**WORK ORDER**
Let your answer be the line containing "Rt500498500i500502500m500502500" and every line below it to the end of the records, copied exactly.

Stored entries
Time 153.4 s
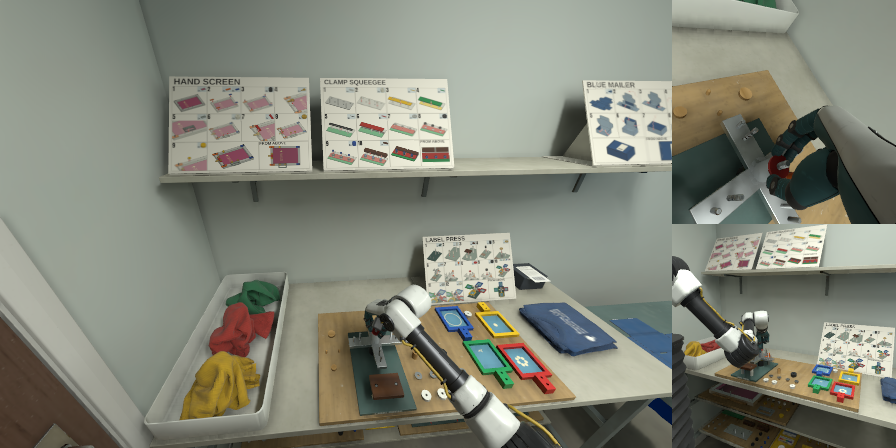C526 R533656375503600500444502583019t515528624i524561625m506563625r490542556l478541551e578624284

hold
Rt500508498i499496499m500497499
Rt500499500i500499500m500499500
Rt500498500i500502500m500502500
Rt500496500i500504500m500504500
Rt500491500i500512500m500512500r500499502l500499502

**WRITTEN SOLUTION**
Rt500498500i500502500m500502500
Rt500496500i500504500m500504500
Rt500491500i500512500m500512500r500499502l500499502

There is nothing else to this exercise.